The replica with wax plugs (originally beeswax would have been used). Photo: Jo Stoner

We know quite a bit about ancient Greek music from the Classical period to the early 4th c. AD thanks to treatises on harmonics by ancient authors such as Aristoxenus, Ptolemy, and Aristides Quintilianus. Musical scales were based on tetrachords (a series of four notes) and our pan pipes play two diatonic tetrachords linked by the note at the end of the first, and beginning of the second, chord. The notes, however, are surprisingly high compared to examples that we have from written musical notation. Further research is ongoing!

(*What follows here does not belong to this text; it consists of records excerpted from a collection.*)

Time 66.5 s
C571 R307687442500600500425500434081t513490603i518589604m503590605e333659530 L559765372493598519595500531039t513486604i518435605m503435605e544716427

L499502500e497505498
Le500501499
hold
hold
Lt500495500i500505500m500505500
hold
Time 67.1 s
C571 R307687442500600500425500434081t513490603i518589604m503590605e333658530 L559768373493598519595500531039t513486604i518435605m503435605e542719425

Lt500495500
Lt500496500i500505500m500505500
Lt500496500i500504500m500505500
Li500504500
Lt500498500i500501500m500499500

Of course, it was necessary to test the panpipes properly, and what would be more suitable than an excerpt from an original piece of 2nd -3rd c. AD music? So here we have a video of Ellen playing line 13 from Pap.Berlin 6870, followed by a demonstration of the scale.

EllenPanpipes final
Ellen demonstrating the reconstructed panpipes! Video: Jo Stoner

Our warmest thanks go to our advisory board member Dr David Creese of Newcastle University, who advised us extensively on the more technical aspects the panpipes and ancient music theory.

Laser Scanning 1

As well as compositional analysis, a key element of our project is the laser scanning of our selected range of musical instruments from Roman Egypt. The Petrie has some amazing examples of instruments that struggle to survive outside of the arid Egyptian environmental conditions – we have wooden clappers, metal bells, reed flutes and panpipes. Laser scanning these items allows the recreations of these objects, either through 3D printing or through the making of replicas using authentic materials and techniques. This will allow the instruments to be played, giving us the chance to hear the music of Roman Egypt in the 21st century.

A copper-alloy bell on a child’s bracelet from the Petrie Museum; the thinness of the top section of the suspension ring indicates heavy wear, presumably over many years. Photo: Ellen Swift.

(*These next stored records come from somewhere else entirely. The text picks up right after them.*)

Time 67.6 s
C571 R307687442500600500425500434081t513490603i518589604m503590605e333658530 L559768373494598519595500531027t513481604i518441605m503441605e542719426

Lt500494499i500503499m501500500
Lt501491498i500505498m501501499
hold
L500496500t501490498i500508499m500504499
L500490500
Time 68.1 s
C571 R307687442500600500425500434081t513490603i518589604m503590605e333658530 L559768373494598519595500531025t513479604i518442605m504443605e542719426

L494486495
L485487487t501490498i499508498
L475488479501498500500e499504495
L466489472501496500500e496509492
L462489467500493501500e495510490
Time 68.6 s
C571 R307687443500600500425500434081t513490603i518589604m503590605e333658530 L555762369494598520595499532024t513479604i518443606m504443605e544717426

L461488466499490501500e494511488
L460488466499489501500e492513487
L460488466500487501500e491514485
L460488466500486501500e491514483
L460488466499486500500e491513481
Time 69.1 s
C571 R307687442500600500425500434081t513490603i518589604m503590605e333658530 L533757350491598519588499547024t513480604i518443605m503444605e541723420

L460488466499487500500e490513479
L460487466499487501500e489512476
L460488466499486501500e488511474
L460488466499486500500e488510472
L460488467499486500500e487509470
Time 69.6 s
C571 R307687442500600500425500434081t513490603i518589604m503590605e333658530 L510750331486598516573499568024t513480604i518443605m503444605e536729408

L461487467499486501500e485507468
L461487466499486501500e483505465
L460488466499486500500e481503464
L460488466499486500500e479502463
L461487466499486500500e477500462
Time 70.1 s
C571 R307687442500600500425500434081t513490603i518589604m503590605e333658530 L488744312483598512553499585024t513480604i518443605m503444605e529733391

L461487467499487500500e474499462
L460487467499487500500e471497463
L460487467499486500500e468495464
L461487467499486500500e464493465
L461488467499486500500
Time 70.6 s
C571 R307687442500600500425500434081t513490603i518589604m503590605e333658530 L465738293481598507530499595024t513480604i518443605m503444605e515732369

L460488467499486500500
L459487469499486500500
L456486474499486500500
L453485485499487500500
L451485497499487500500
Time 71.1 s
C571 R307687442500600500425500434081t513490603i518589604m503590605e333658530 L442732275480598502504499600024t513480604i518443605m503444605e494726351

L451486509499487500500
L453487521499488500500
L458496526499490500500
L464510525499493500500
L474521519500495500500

The Classical & Archaeological studies department at Kent is equipped with a laser scanner and our technician Lloyd Bosworth joined us up at the Petrie for a day of scanning. The focus of the day’s activities were the Roman copper alloy bells and cymbals from the collection. The scanner sits on top of its own freestanding tripod, and has a fully articulated arm on which the scanning gun sits. This means you can scan objects on a table by pulling on the trigger and moving something similar to a barcode scanner over the artefact. Simple really. Or at least Lloyd makes it look simple – after having a go myself it’s clear that it requires a lot of hand eye co-ordination in order to keep the scanning gun the correct distance from the object, whilst also capturing every surface of the artefact.

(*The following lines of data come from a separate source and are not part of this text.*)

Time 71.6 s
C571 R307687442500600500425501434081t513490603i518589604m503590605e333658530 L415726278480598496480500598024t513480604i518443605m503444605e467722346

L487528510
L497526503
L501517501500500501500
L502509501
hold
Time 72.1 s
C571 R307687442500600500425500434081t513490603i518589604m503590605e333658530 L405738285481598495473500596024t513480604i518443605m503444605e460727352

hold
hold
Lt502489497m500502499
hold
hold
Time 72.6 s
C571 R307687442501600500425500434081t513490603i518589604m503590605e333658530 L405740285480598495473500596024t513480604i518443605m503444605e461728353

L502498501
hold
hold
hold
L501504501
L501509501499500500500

Lloyd scanning one of the bells from the Petrie collection. Photo: Jo Stoner

 

However, once I stepped aside it was a successful day, and Lloyd scanned all of our chosen objects. These included a round bell similar to modern sleigh bells – a particular challenge was trying to scan the gap in the surface where the ball-shaped clapper was inserted. Our selection also includes a number of small bells attached to tiny bracelets, which we think were worn by children as an amuletic device (and also perhaps to keep tabs on where they were!). We also scanned a fantastic bell in the shape of the head of Bes, the dwarf god of ancient Egypt who protected mothers and children, and whose worship continued into the Roman period.

Roman bell in the shape of the Egyptian god Bes. Photo: Ellen Swift.

Once all the scan data is processed, the digital models of the instruments can be passed to our craft practitioners who can use the highly accurate measurements and surface details to create our replicas. We’ll update again soon on our progress!